The rumors that Bush is willing to consider tax increases on upper income people to make progress on issues he views as important to his legacy gained credence yesterday. In his press conference yesterday Bush as much as said so, per the WaPo:
Signaling a new flexibility on issues in the wake of the Democrats' wins, Bush said he is willing to discuss Democratic ideas for solving the Social Security problem, including tax increases. "I don't see how you can move forward without people feeling comfortable about putting ideas on the table," Bush said when asked about the prospect of tax increases to keep Social Security solvent. "I have made it clear that I have a way forward that can do it [without raising taxes] and I want to hear other people's opinions."
The deals most often talked about to secure Social Security's finances would combine an increase in the level of salaries subject to the payroll tax, set to rise to $97,500 next year, with some shrinkage of benefits for those retiring in a few years, either by way of increasing the age of retirement (with full benefits), now 67 for those born in 1960 or later, which also reduces the initial benefit for those who begin to draw benefits at age 62, or by so-called "progressive indexing," which ties the calculation of initial benefits to the rate of inflation, rather than to wage increases, ultimately resulting in a lower initial benefit for workers who make more than $25,000 a year (in today's dollars) at retirement.

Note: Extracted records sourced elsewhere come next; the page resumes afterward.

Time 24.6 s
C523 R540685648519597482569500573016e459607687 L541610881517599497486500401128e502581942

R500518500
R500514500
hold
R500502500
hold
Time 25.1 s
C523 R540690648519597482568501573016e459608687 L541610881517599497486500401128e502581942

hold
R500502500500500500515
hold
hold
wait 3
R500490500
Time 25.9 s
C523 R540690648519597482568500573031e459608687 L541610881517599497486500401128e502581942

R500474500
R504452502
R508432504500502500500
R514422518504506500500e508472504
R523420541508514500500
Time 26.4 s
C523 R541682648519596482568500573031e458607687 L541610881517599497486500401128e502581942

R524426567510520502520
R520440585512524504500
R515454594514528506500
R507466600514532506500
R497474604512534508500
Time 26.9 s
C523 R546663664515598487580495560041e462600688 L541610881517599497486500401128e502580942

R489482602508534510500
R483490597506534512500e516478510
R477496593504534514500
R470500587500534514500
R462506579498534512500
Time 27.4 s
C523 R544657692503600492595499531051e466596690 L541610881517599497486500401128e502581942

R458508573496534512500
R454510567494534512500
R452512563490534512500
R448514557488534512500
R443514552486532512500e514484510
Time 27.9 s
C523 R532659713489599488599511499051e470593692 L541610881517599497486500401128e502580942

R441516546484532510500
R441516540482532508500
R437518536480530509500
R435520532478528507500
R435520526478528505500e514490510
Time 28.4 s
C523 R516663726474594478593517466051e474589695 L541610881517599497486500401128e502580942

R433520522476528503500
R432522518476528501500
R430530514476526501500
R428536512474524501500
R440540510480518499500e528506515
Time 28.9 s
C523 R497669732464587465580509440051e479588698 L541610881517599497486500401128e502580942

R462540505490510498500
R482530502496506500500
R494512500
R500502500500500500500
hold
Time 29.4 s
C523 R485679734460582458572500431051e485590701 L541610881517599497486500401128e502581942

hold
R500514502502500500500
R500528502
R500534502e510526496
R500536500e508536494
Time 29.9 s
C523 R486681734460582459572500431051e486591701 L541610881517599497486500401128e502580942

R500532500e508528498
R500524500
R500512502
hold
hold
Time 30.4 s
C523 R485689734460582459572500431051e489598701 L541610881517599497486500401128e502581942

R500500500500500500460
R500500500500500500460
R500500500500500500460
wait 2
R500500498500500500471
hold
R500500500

In the last two years the focus has been on Bush's insistence on private accounts. Dems refused to even discuss the topic of changing Social Security so long as private accounts, funded by some percentage of payroll taxes, was on the table. But even if Bush takes carve-out private accounts off the table, and agrees to consider increases in the payroll tax as part of a deal, Dems should still decline the invitation to tinker with this highly successful program. Why? Because so long as payroll taxes exceed benefits paid, which they will until at least 2017 under the current system, and as long as Bush insists the Social Security Trust Fund is a phantom, any increases in payroll taxes will just fund the war and tax cuts for the very rich. They will not put Social Security on a sounder financial footing than it is now because there is no real mechanism to ensure that result.